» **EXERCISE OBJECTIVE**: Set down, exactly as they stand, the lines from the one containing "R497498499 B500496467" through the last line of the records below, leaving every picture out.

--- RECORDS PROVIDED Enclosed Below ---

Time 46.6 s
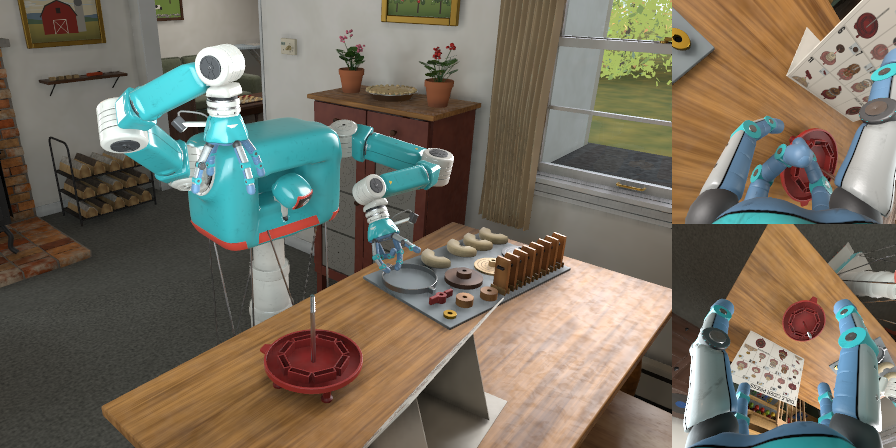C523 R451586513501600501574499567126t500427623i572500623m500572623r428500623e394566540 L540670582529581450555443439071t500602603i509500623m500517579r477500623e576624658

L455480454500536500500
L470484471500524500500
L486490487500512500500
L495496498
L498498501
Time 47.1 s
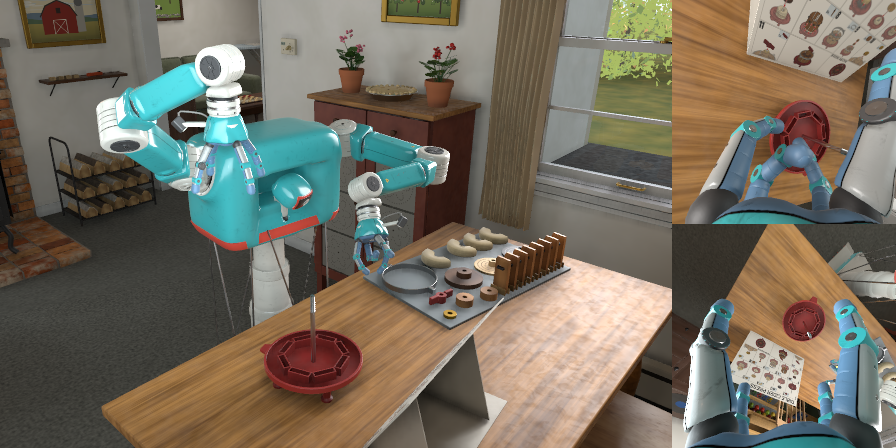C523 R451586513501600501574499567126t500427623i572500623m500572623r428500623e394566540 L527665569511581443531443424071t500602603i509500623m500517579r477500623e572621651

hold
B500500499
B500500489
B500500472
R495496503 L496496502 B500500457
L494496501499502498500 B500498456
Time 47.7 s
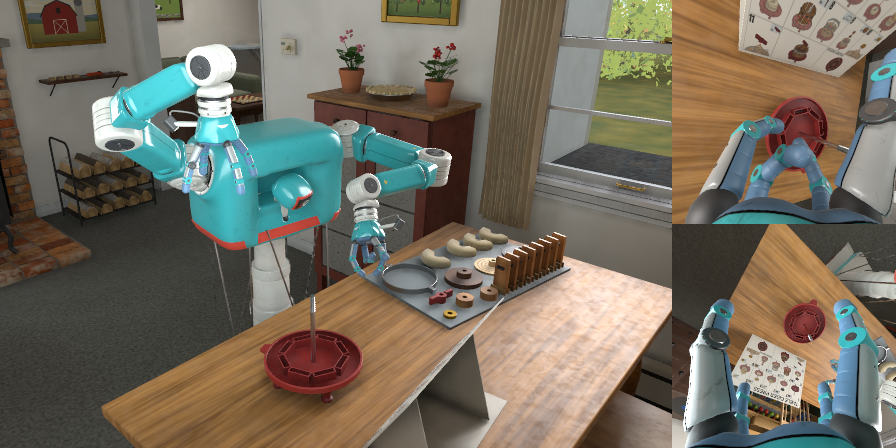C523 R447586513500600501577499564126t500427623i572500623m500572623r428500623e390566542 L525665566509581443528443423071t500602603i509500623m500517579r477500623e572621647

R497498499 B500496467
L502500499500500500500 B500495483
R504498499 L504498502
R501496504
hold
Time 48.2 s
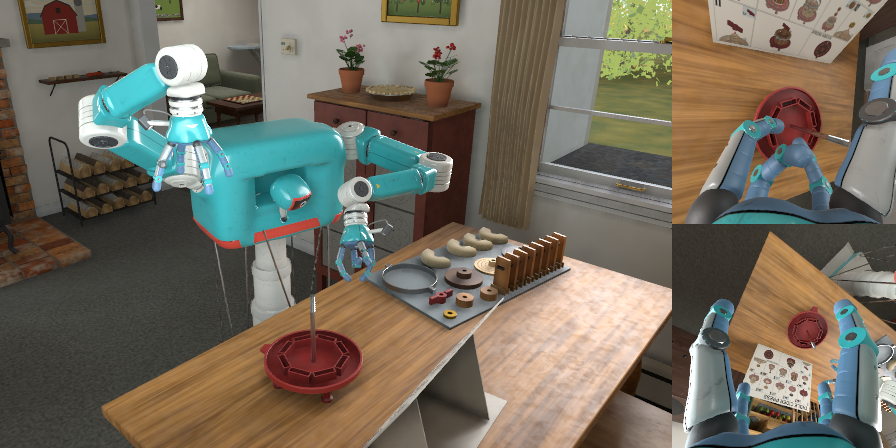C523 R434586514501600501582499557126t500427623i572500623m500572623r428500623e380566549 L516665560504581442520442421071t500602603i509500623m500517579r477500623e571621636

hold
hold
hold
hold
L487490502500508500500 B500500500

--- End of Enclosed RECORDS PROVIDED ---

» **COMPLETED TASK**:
R497498499 B500496467
L502500499500500500500 B500495483
R504498499 L504498502
R501496504
hold
Time 48.2 s
C523 R434586514501600501582499557126t500427623i572500623m500572623r428500623e380566549 L516665560504581442520442421071t500602603i509500623m500517579r477500623e571621636

hold
hold
hold
hold
L487490502500508500500 B500500500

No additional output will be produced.